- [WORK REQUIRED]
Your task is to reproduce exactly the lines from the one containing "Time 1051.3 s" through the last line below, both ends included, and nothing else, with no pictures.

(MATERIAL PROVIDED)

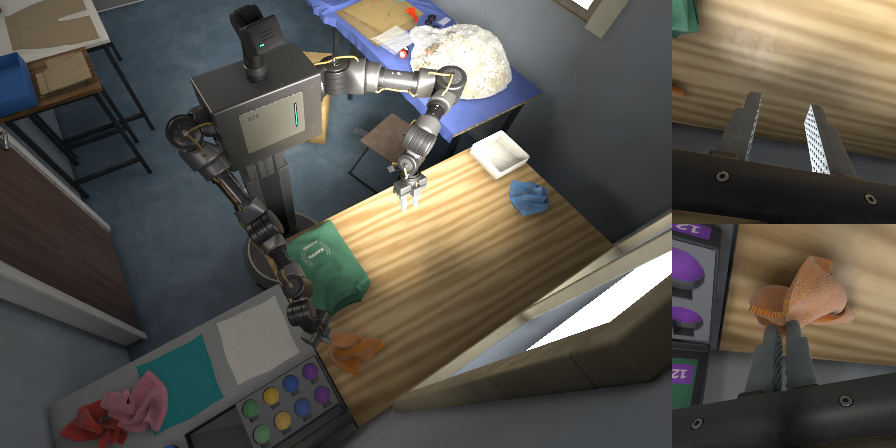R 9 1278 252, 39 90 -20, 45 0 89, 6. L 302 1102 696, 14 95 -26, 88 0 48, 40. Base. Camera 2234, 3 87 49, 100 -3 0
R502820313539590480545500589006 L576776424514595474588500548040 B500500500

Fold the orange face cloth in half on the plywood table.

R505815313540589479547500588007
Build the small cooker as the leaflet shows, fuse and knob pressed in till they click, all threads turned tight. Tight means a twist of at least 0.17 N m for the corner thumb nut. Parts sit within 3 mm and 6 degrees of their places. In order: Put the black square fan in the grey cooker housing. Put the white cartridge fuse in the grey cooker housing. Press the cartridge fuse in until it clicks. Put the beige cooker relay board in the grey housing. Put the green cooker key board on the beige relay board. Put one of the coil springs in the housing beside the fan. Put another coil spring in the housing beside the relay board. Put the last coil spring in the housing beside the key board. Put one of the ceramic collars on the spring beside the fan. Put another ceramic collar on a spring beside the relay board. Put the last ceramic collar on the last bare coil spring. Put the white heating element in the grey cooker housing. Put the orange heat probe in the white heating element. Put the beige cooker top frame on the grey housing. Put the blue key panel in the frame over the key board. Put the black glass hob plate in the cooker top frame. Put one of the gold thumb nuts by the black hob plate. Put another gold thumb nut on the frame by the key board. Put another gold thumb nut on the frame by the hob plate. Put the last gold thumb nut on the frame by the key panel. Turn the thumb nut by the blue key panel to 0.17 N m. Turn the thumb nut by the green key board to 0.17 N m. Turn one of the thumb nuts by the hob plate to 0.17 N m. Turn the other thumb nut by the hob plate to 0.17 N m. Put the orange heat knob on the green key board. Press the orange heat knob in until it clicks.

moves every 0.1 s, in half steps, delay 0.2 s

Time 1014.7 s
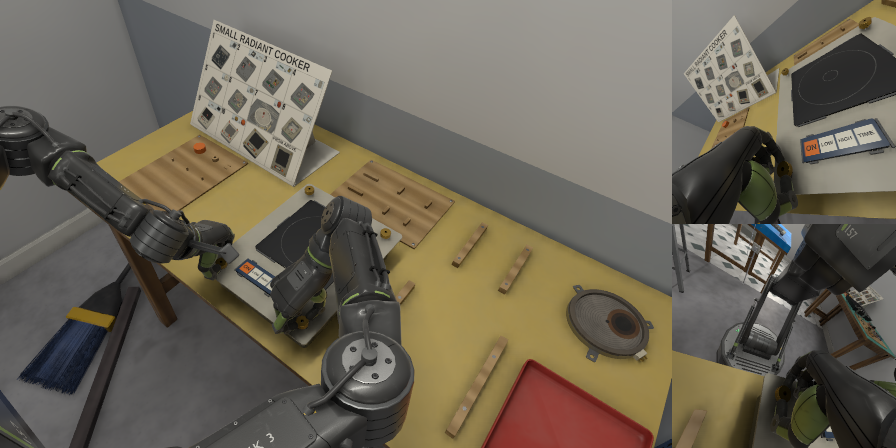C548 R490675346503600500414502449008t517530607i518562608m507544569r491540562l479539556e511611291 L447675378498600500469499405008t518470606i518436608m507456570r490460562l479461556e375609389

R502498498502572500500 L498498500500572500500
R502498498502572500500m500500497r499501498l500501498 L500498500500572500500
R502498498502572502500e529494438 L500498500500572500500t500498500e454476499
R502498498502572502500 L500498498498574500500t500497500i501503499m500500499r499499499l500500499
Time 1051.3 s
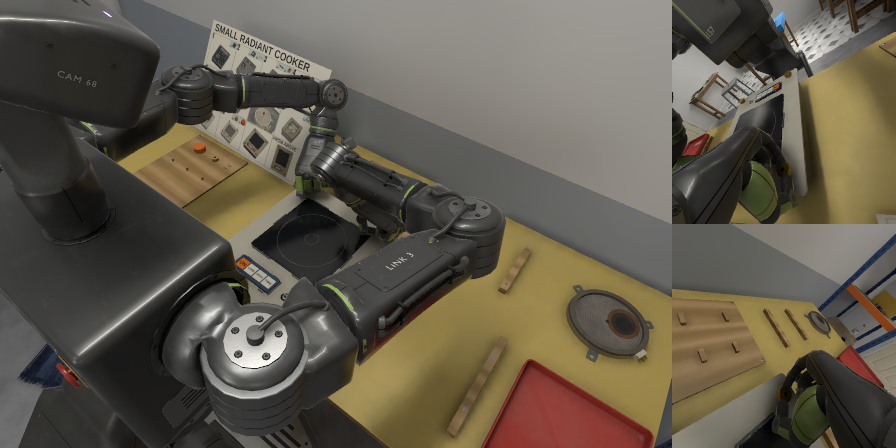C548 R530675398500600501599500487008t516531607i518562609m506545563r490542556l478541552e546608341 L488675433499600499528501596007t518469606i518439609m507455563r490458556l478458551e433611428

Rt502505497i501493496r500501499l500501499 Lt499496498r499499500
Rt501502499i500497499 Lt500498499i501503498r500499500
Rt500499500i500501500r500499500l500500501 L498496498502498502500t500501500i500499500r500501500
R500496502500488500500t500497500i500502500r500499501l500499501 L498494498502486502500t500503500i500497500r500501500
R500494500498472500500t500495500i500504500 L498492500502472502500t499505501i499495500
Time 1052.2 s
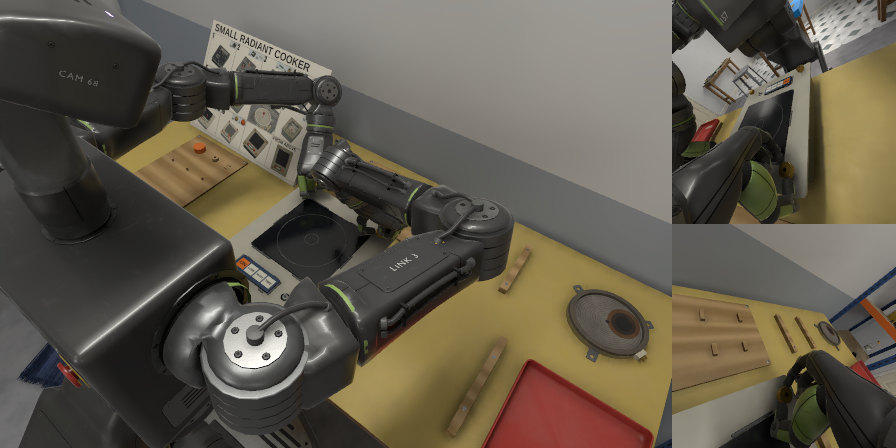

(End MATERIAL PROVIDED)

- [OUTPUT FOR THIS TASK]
Time 1051.3 s
C548 R530675398500600501599500487008t516531607i518562609m506545563r490542556l478541552e546608341 L488675433499600499528501596007t518469606i518439609m507455563r490458556l478458551e433611428

Rt502505497i501493496r500501499l500501499 Lt499496498r499499500
Rt501502499i500497499 Lt500498499i501503498r500499500
Rt500499500i500501500r500499500l500500501 L498496498502498502500t500501500i500499500r500501500
R500496502500488500500t500497500i500502500r500499501l500499501 L498494498502486502500t500503500i500497500r500501500
R500494500498472500500t500495500i500504500 L498492500502472502500t499505501i499495500
Time 1052.2 s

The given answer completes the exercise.